信号量是一个计数器。可以用于多进程也可以用于多线程,主要用于共享数据的同步访问。
如果受保护的资源是可用的,那么信号量的值为正数,如果受保护的资源现在不可用,那么信号量的值为0。
请求访问保护资源(P操作):
要访问受保护的资源的进程或者线程试图对信号量的值减1,如果信号量的值现在不可用,即信号量为0,减1操作将被阻塞(休眠),直到信号量大于0时,才会得以继续执行。
释放保护资源(V操作):
要释放受保护的资源时,信号量的值将会加1,此时信号量的值大于0,其他请求该资源被信号量阻塞的线程或者进程将被唤醒。
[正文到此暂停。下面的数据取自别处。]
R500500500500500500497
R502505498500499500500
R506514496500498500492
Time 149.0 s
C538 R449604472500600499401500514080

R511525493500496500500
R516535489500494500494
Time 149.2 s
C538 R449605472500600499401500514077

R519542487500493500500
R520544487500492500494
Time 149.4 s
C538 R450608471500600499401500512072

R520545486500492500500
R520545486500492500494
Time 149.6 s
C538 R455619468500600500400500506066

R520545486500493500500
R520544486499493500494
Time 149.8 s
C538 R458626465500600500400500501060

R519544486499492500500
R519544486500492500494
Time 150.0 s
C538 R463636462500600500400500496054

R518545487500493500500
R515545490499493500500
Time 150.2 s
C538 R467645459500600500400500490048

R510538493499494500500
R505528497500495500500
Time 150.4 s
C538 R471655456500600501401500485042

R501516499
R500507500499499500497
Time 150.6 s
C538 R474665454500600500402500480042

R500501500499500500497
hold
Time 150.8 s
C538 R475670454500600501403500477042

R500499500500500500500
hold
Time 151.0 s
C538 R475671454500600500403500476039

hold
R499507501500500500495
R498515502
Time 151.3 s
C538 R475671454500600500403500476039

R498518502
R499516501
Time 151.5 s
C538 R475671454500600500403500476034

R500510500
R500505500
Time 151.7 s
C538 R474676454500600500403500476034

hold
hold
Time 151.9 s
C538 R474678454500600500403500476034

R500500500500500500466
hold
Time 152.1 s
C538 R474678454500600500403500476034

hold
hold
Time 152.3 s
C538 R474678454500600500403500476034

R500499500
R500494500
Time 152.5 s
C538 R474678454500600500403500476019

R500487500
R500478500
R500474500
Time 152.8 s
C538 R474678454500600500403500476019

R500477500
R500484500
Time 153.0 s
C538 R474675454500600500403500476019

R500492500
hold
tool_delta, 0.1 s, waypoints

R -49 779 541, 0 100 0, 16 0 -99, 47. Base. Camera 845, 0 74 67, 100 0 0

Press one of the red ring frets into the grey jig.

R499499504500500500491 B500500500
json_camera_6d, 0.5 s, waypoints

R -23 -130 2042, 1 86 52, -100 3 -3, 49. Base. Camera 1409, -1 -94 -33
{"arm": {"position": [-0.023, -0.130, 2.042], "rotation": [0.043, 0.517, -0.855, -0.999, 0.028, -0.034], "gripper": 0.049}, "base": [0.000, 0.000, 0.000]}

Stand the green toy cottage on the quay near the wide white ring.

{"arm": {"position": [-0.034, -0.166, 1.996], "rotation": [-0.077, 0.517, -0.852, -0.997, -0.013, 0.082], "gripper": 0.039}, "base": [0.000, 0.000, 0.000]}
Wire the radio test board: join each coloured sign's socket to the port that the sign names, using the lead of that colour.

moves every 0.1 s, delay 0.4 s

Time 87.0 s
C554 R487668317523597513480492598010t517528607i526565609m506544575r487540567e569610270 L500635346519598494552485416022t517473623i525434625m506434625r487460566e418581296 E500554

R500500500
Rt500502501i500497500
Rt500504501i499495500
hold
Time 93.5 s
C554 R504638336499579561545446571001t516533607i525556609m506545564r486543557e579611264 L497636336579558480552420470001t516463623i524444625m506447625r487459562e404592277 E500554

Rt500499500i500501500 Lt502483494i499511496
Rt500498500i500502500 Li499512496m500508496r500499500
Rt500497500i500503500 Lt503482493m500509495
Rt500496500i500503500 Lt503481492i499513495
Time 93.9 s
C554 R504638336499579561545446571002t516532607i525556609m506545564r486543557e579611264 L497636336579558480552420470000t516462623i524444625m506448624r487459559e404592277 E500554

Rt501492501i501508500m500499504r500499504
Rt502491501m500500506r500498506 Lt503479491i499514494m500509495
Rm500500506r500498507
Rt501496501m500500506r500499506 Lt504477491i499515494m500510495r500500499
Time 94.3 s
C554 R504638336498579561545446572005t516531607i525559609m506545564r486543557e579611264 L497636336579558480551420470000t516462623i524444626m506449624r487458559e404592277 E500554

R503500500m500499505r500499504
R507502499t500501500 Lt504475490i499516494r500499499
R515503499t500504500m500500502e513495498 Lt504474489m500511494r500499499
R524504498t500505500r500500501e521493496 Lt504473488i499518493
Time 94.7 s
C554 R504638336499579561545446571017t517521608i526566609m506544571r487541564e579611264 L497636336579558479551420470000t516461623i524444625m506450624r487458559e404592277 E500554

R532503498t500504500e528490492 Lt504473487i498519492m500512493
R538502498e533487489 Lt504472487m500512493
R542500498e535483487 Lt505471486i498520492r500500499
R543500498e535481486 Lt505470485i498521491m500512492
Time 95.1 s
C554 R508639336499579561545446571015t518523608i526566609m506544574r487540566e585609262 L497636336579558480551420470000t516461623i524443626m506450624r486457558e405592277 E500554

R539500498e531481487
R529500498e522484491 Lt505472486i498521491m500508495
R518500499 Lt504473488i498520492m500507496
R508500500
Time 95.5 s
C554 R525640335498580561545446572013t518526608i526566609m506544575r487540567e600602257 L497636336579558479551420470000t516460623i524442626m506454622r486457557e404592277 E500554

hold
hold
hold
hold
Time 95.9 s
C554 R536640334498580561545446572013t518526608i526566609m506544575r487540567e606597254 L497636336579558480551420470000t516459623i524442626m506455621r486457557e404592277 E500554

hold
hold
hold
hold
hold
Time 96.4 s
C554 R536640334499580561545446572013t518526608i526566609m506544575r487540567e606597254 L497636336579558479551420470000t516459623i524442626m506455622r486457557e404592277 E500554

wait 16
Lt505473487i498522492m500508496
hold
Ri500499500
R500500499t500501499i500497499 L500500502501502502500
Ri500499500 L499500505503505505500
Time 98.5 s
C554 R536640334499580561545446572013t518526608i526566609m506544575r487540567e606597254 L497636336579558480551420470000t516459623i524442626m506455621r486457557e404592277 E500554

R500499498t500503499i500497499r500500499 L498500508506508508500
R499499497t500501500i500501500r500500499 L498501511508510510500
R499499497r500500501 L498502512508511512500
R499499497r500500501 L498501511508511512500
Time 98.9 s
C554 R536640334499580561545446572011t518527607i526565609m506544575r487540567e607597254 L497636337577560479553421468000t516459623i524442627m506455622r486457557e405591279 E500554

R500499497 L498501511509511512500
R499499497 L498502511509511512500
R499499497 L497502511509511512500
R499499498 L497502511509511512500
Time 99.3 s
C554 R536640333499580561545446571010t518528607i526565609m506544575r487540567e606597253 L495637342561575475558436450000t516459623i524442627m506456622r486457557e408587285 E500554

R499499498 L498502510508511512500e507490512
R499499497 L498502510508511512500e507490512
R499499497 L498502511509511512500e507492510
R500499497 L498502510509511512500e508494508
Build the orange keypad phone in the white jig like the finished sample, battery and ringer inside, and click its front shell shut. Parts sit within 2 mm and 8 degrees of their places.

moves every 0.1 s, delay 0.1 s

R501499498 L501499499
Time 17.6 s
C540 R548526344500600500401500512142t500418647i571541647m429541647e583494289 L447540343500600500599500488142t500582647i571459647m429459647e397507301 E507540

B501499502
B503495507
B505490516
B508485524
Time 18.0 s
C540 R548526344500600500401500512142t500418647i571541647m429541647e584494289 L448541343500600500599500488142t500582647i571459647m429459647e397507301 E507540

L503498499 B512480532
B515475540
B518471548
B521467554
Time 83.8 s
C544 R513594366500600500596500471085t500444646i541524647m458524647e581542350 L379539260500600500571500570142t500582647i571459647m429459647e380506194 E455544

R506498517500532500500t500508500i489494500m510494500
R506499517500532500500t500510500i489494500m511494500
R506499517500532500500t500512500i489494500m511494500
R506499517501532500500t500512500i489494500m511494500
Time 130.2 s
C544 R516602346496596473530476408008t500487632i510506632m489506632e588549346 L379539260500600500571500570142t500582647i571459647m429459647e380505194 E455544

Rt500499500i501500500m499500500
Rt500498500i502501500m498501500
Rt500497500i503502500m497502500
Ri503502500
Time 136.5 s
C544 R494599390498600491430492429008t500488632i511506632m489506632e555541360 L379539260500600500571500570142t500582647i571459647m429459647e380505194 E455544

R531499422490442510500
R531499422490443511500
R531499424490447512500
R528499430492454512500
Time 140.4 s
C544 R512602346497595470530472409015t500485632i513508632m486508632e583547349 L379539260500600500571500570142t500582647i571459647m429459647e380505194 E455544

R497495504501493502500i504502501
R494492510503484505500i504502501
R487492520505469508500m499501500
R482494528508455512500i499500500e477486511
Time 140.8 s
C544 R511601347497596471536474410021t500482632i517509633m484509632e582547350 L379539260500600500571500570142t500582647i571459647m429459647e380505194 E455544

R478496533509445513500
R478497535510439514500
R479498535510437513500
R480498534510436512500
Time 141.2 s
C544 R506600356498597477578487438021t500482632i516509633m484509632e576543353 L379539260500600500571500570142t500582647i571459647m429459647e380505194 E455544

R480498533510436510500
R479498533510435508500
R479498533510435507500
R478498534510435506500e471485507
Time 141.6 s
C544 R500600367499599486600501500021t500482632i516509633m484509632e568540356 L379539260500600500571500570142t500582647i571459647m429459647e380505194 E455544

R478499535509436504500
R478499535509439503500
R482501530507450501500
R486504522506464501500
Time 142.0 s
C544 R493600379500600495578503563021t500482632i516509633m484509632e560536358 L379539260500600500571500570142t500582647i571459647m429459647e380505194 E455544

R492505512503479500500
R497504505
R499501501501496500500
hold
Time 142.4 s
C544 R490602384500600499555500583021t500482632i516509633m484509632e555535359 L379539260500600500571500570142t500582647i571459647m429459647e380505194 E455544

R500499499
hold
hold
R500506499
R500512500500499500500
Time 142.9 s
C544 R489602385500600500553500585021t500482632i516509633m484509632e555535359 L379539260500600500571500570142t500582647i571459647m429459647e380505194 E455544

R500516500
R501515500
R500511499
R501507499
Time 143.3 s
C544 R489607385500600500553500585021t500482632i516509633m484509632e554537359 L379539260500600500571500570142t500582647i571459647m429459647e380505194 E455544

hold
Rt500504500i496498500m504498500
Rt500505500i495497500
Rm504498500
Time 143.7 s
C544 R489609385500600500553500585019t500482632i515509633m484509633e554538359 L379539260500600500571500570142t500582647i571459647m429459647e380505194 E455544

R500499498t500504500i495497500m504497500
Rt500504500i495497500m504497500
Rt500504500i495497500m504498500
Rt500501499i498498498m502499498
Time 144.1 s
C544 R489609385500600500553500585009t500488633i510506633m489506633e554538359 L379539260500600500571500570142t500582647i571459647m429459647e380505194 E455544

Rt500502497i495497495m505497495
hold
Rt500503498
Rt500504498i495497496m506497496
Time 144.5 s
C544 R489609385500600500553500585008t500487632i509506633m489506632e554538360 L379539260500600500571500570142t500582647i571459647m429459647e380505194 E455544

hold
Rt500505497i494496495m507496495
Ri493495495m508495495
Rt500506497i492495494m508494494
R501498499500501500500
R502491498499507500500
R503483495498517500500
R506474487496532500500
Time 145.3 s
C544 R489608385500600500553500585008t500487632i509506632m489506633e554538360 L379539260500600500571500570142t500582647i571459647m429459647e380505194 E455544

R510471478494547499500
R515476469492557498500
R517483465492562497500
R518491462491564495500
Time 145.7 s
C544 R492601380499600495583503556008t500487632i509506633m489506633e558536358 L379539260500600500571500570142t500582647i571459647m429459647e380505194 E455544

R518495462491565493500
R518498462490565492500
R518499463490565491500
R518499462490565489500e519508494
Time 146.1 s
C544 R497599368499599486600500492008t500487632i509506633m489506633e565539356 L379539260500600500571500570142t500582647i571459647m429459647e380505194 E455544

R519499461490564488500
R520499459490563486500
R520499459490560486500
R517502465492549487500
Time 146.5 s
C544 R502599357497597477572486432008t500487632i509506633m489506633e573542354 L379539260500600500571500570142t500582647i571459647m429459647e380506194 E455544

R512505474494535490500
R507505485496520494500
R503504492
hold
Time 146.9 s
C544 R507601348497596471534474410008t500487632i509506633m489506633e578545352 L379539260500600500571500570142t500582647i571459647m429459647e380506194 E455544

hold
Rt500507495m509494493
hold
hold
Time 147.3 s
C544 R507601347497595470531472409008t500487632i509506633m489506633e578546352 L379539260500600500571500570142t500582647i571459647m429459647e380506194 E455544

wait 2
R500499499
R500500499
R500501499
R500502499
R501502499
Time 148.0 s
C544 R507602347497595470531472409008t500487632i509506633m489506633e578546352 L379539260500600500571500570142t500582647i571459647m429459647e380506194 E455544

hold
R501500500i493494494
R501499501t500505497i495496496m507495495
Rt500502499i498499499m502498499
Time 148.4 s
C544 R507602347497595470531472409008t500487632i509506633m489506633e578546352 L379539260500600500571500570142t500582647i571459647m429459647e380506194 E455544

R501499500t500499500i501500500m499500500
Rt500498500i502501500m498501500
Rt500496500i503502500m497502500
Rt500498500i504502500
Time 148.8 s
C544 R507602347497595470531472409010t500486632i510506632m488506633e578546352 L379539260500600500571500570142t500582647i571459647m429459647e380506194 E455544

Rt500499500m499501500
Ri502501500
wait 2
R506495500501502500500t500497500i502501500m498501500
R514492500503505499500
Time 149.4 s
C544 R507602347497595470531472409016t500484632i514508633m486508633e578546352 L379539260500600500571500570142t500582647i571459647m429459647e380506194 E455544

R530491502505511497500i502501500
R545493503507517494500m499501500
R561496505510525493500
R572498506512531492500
总之,信号量为0(信号量不能小于0),无可用资源,信号量大于0,有可用资源。
释放资源,则将信号量加1,请求资源,则信号量减1。
初始化:
控制单个资源,信号量初始值为1,N个资源,初始值为N
1.信号量的创建
#include <sys/types.h>
#include <sys/ipc.h>
#include <sys/sem.h>
int semget(key_t key, int nsems, int semflg);
(1)key从ftok函数获取
(2)nsems信号量集的个数,换句话来说,semget创建的信号量集id,可以控制nsems个资源的访问和释放。
(3)semflg是信号量的权限设置,如果信号量不存在,semflg要跟IPC_CREAT相与,否则,要跟IPC_PRIVATE相与,如果设置权限所有人都能访问,semflg设置为0666|IPC_CREAT或者0666|IPC_PRIVATE。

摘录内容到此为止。